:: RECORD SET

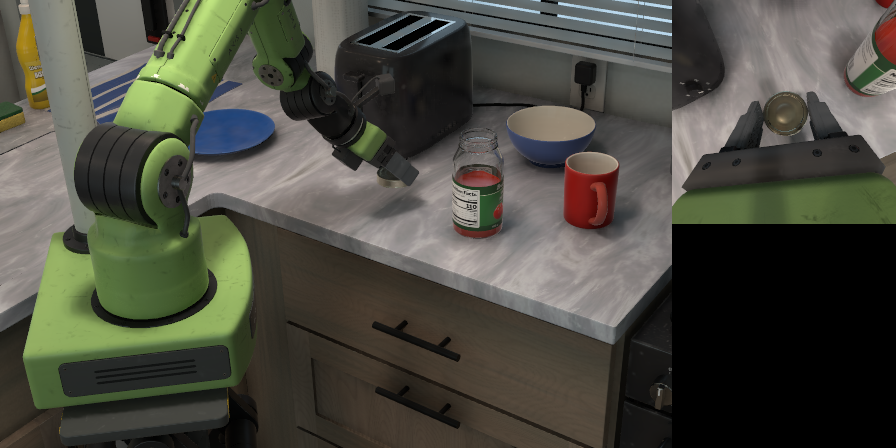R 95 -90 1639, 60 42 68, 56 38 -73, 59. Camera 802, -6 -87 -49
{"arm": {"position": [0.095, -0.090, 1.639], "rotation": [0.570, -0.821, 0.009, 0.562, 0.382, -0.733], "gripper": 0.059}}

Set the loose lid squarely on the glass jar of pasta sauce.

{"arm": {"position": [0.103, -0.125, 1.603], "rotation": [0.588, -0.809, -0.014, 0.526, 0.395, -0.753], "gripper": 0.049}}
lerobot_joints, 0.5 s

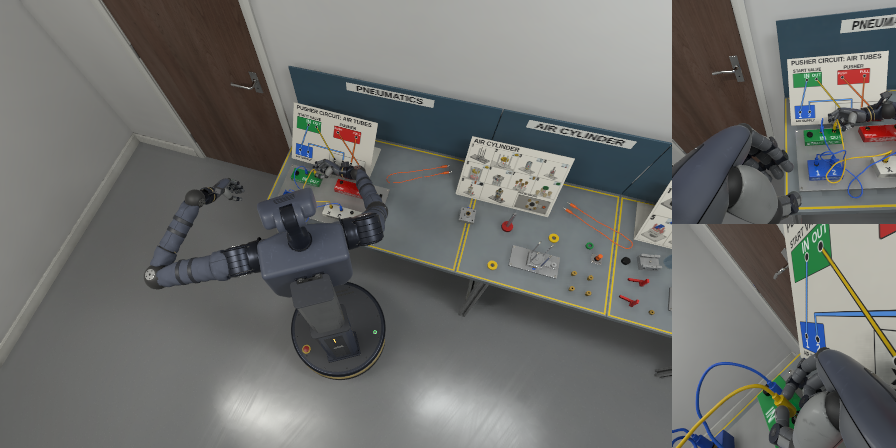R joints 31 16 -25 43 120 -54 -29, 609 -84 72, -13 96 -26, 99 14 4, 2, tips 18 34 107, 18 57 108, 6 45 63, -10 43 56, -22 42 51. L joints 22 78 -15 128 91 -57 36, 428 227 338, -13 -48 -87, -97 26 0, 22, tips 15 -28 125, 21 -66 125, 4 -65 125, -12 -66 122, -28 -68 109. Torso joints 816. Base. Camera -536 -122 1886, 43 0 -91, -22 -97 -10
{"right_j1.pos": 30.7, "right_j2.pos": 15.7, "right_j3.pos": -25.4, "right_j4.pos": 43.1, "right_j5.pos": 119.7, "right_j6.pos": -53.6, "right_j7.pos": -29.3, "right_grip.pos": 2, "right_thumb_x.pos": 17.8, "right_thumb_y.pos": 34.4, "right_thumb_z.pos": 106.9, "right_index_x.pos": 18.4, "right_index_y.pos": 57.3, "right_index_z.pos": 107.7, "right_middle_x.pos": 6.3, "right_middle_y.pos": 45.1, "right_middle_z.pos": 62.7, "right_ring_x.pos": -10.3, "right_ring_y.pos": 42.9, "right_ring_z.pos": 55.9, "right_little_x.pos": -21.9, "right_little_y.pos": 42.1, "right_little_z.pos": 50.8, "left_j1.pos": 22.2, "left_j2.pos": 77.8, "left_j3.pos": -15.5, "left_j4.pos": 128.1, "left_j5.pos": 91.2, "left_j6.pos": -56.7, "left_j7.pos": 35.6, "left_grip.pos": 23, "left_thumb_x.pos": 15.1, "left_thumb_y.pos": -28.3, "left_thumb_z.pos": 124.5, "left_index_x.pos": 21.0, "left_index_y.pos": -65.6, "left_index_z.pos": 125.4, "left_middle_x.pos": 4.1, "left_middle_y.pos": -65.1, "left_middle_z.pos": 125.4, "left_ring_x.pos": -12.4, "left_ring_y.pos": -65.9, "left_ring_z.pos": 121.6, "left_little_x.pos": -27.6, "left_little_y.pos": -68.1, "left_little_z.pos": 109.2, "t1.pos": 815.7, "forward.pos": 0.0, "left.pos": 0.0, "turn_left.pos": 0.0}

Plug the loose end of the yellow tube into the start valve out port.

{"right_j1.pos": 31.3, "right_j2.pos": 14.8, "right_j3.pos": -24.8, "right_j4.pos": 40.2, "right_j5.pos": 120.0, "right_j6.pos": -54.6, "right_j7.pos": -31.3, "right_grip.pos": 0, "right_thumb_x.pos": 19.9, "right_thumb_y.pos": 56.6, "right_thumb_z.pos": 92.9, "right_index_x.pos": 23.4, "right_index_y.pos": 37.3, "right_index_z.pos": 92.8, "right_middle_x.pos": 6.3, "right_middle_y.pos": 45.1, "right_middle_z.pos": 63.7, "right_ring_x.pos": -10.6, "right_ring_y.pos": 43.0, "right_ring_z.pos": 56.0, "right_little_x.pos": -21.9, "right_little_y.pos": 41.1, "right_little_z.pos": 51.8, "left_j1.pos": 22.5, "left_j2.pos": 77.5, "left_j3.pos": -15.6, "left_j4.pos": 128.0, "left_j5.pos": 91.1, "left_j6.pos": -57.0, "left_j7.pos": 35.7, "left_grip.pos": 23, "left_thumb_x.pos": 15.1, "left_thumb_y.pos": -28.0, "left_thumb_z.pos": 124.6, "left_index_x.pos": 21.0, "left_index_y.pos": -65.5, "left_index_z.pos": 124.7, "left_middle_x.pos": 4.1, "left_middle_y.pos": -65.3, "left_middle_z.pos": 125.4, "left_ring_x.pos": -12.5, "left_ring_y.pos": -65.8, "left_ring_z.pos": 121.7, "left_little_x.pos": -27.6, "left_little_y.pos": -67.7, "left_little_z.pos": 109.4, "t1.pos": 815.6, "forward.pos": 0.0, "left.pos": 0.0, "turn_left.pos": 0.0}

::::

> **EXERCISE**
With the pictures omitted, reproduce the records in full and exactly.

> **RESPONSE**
R 95 -90 1639, 60 42 68, 56 38 -73, 59. Camera 802, -6 -87 -49
{"arm": {"position": [0.095, -0.090, 1.639], "rotation": [0.570, -0.821, 0.009, 0.562, 0.382, -0.733], "gripper": 0.059}}

Set the loose lid squarely on the glass jar of pasta sauce.

{"arm": {"position": [0.103, -0.125, 1.603], "rotation": [0.588, -0.809, -0.014, 0.526, 0.395, -0.753], "gripper": 0.049}}
lerobot_joints, 0.5 s

R joints 31 16 -25 43 120 -54 -29, 609 -84 72, -13 96 -26, 99 14 4, 2, tips 18 34 107, 18 57 108, 6 45 63, -10 43 56, -22 42 51. L joints 22 78 -15 128 91 -57 36, 428 227 338, -13 -48 -87, -97 26 0, 22, tips 15 -28 125, 21 -66 125, 4 -65 125, -12 -66 122, -28 -68 109. Torso joints 816. Base. Camera -536 -122 1886, 43 0 -91, -22 -97 -10
{"right_j1.pos": 30.7, "right_j2.pos": 15.7, "right_j3.pos": -25.4, "right_j4.pos": 43.1, "right_j5.pos": 119.7, "right_j6.pos": -53.6, "right_j7.pos": -29.3, "right_grip.pos": 2, "right_thumb_x.pos": 17.8, "right_thumb_y.pos": 34.4, "right_thumb_z.pos": 106.9, "right_index_x.pos": 18.4, "right_index_y.pos": 57.3, "right_index_z.pos": 107.7, "right_middle_x.pos": 6.3, "right_middle_y.pos": 45.1, "right_middle_z.pos": 62.7, "right_ring_x.pos": -10.3, "right_ring_y.pos": 42.9, "right_ring_z.pos": 55.9, "right_little_x.pos": -21.9, "right_little_y.pos": 42.1, "right_little_z.pos": 50.8, "left_j1.pos": 22.2, "left_j2.pos": 77.8, "left_j3.pos": -15.5, "left_j4.pos": 128.1, "left_j5.pos": 91.2, "left_j6.pos": -56.7, "left_j7.pos": 35.6, "left_grip.pos": 23, "left_thumb_x.pos": 15.1, "left_thumb_y.pos": -28.3, "left_thumb_z.pos": 124.5, "left_index_x.pos": 21.0, "left_index_y.pos": -65.6, "left_index_z.pos": 125.4, "left_middle_x.pos": 4.1, "left_middle_y.pos": -65.1, "left_middle_z.pos": 125.4, "left_ring_x.pos": -12.4, "left_ring_y.pos": -65.9, "left_ring_z.pos": 121.6, "left_little_x.pos": -27.6, "left_little_y.pos": -68.1, "left_little_z.pos": 109.2, "t1.pos": 815.7, "forward.pos": 0.0, "left.pos": 0.0, "turn_left.pos": 0.0}

Plug the loose end of the yellow tube into the start valve out port.

{"right_j1.pos": 31.3, "right_j2.pos": 14.8, "right_j3.pos": -24.8, "right_j4.pos": 40.2, "right_j5.pos": 120.0, "right_j6.pos": -54.6, "right_j7.pos": -31.3, "right_grip.pos": 0, "right_thumb_x.pos": 19.9, "right_thumb_y.pos": 56.6, "right_thumb_z.pos": 92.9, "right_index_x.pos": 23.4, "right_index_y.pos": 37.3, "right_index_z.pos": 92.8, "right_middle_x.pos": 6.3, "right_middle_y.pos": 45.1, "right_middle_z.pos": 63.7, "right_ring_x.pos": -10.6, "right_ring_y.pos": 43.0, "right_ring_z.pos": 56.0, "right_little_x.pos": -21.9, "right_little_y.pos": 41.1, "right_little_z.pos": 51.8, "left_j1.pos": 22.5, "left_j2.pos": 77.5, "left_j3.pos": -15.6, "left_j4.pos": 128.0, "left_j5.pos": 91.1, "left_j6.pos": -57.0, "left_j7.pos": 35.7, "left_grip.pos": 23, "left_thumb_x.pos": 15.1, "left_thumb_y.pos": -28.0, "left_thumb_z.pos": 124.6, "left_index_x.pos": 21.0, "left_index_y.pos": -65.5, "left_index_z.pos": 124.7, "left_middle_x.pos": 4.1, "left_middle_y.pos": -65.3, "left_middle_z.pos": 125.4, "left_ring_x.pos": -12.5, "left_ring_y.pos": -65.8, "left_ring_z.pos": 121.7, "left_little_x.pos": -27.6, "left_little_y.pos": -67.7, "left_little_z.pos": 109.4, "t1.pos": 815.6, "forward.pos": 0.0, "left.pos": 0.0, "turn_left.pos": 0.0}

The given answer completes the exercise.